A Connecticut Republican running for the 5th Congressional District nomination is at the center of an unusual legal dispute that has turned a political campaign into a courtroom fight over free speech, criminal history, and the legal limits of a state pardon.
The Lawsuit
Jonathan De Barros, 47, filed a defamation lawsuit against four Connecticut Republicans who called him “a murderer” — both on social media and during the GOP nominating convention. De Barros is seeking monetary damages and a gag order against the defendants.
The defendants have pushed back with a counterclaim, arguing that De Barros is weaponizing the court system to silence critics engaged in protected political speech. They also contend that calling him a murderer meets the legal standard of “substantial truth.”
What Happened in 1996
The underlying incident is not in dispute. In October 1996, an 18-year-old De Barros shot and killed one young man and wounded another outside a recreation center in Waterbury. He was convicted of murder, attempted murder, and assault with a firearm and sentenced to life in prison.
The Connecticut State Appellate Court overturned that conviction in July 2000 and ordered a new trial. That second trial ended in a hung jury. De Barros subsequently pleaded guilty to manslaughter under the Alford Doctrine — an arrangement that allows a defendant to accept a plea without admitting factual guilt — and was released from prison in 2015 after nearly 19 years of incarceration.
The Pardon
In March 2022, the state Board of Pardons and Paroles granted De Barros an absolute pardon, expunging his arrest record. The practical effect was significant: a parole supervisor notified De Barros in writing that he could “truthfully state you have never been arrested or convicted of a crime in the state of Connecticut as it relates to any of the convictions pardoned.”
That pardon now sits at the heart of the legal dispute. De Barros argues the pardon entitles him to be treated as though the convictions never occurred. His political opponents argue that the underlying facts — a man died — remain undeniably true regardless of what the state record reflects.
The Candidate’s Argument
De Barros has acknowledged the events of nearly 30 years ago while arguing that his record since then speaks for itself. “Most people are not the same they were 30 years ago,” he said.
The defamation case raises a question that courts have rarely had to answer in a political context: whether a legally pardoned individual can use civil litigation to prevent opponents from referencing conduct that the state has officially expunged but that demonstrably occurred.

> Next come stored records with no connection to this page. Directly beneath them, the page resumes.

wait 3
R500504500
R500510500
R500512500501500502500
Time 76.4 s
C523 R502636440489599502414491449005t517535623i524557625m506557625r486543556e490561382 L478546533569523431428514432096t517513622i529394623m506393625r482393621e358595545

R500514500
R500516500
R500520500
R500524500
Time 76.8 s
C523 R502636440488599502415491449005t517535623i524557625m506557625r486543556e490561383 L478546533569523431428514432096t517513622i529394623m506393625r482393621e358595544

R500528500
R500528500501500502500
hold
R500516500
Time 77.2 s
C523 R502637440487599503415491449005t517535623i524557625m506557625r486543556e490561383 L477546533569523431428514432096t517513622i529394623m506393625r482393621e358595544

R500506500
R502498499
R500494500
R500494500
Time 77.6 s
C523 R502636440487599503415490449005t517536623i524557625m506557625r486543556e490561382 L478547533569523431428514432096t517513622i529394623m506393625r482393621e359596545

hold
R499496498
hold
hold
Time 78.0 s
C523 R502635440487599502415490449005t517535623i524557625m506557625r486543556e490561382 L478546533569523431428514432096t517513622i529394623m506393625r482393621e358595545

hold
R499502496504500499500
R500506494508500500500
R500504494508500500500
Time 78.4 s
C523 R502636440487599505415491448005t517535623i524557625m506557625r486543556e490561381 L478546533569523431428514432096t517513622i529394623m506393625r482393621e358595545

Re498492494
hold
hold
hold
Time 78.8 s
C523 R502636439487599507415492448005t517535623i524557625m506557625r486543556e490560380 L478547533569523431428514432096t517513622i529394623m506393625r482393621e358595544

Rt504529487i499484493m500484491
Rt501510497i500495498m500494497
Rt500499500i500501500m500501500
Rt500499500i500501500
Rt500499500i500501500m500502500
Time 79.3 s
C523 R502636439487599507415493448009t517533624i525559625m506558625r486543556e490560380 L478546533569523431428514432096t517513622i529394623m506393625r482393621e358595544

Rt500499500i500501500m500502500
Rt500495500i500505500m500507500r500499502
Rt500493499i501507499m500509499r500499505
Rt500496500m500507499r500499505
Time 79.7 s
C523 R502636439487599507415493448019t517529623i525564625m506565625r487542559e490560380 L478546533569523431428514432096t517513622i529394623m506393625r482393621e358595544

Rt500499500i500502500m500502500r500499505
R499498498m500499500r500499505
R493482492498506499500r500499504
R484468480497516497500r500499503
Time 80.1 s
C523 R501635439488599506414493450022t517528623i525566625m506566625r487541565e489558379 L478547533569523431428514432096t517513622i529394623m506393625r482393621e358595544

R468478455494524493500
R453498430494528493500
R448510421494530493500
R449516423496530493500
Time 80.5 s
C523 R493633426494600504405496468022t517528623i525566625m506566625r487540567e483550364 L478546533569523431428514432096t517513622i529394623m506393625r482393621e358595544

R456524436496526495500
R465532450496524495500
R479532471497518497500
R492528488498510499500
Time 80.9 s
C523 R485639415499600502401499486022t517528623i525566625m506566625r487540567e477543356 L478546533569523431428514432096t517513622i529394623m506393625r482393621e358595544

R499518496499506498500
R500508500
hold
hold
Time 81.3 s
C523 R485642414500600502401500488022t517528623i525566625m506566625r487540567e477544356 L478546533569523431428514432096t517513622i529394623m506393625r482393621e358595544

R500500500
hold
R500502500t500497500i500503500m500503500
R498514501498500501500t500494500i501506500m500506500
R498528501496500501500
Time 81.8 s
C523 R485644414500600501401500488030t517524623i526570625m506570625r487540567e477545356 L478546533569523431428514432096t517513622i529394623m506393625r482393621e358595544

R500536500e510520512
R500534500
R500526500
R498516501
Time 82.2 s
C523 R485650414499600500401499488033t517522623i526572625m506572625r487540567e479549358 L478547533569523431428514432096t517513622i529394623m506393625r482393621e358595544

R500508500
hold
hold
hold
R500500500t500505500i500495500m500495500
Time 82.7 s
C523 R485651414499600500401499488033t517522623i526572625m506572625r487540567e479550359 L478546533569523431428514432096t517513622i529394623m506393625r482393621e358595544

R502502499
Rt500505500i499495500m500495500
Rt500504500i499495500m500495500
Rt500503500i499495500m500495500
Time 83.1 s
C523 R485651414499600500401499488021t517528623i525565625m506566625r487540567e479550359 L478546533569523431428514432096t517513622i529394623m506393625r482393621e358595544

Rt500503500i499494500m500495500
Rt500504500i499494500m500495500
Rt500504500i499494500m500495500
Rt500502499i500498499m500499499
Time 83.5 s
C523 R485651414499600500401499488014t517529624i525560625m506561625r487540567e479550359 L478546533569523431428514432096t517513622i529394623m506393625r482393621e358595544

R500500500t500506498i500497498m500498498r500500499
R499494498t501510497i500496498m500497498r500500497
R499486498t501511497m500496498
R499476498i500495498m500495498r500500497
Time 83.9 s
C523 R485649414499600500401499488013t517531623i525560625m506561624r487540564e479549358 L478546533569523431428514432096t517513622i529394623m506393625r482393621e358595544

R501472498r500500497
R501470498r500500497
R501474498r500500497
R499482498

The race for the 5th Congressional District Republican nomination has drawn attention well beyond typical primary politics. Connecticut’s political landscape is already in motion heading into the 2026 election cycle, with new state laws taking effect this summer on voting, zoning, and technology policy. The De Barros case adds a layer of legal complexity rarely seen in congressional primary contests.
No trial date has been publicly announced in the defamation proceeding. The outcome could set a notable precedent for how pardoned candidates navigate public scrutiny of their past — and how far political opponents may go in raising it.